Re: [PATCH net-next v16 05/13] page_pool: devmem support
From: Mina Almasry
Date: Wed Jul 10 2024 - 16:30:04 EST
On Wed, Jul 10, 2024 at 9:49 AM Jakub Kicinski <kuba@xxxxxxxxxx> wrote:
>
> On Wed, 10 Jul 2024 00:17:38 +0000 Mina Almasry wrote:
> > @@ -68,17 +107,103 @@ static inline netmem_ref page_to_netmem(struct page *page)
> >
> > static inline int netmem_ref_count(netmem_ref netmem)
> > {
> > + /* The non-pp refcount of net_iov is always 1. On net_iov, we only
> > + * support pp refcounting which uses the pp_ref_count field.
> > + */
> > + if (netmem_is_net_iov(netmem))
> > + return 1;
> > +
> > return page_ref_count(netmem_to_page(netmem));
> > }
>
> How can this work if we had to revert the patch which made all of
> the networking stack take pp-aware refs? Maybe we should add the
> refcount, and let it be bumped, but WARN() if the net_iov is released
> with refcount other than 1? Or we need a very solid explanation why
> the conversion had to be reverted and this is fine.
>
Right, as you are aware, page refcounting is based on 2 refcounts: pp
refs and full page refs. To be honest I find the 2-ref flow confusing
and I made an effort to avoid porting this bit to net_iovs. net_iovs
just supports 1 refcount, which is the pp-ref.

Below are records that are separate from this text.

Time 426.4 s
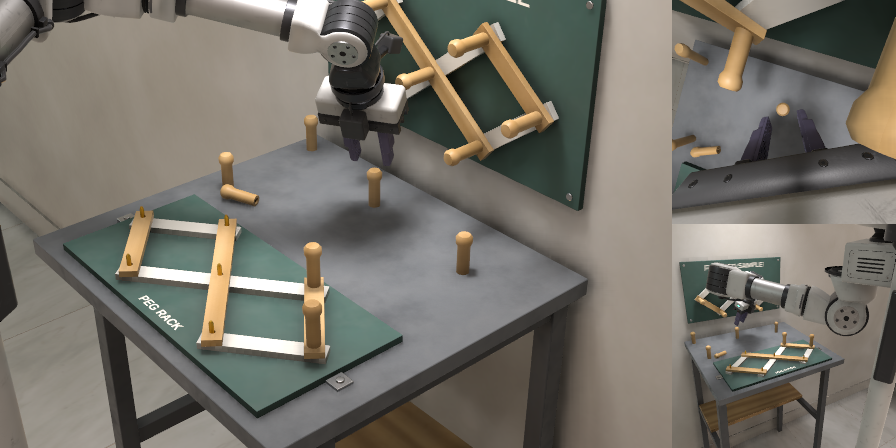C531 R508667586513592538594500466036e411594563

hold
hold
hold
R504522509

My intention is that when a reference is needed on a net_iov, we
obtain the pp-ref, and when we drop a reference on a net_iov, we drop
the pp_ref. This is able to work for net_iov but not pages, because
(as you explained to me) pages can be inserted into the net stack with
full page refs. So when it comes to refcounting pages we need to be
careful which ref to obtain or drop depending on is_pp_netmem() and
skb->pp_recycle (as pp_recycle serves as a concurrency check, like you
explained).
AFAICT, since net_iovs always originate from the net stack, we can
make the simplification that they're always seeded with 1 pp-ref, and
never support non-pp-refs. This simplifies the refcounting such that:
1. net_iov are always is_pp_netmem (they are never disconnected from
the pp as they never have elevated non-pp refcount), and
2. net_iov refcounting doesn't need to check skb->pp_recycle for
refcounting, because we can be sure that the caller always has a
non-pp ref (since it's the only one supported).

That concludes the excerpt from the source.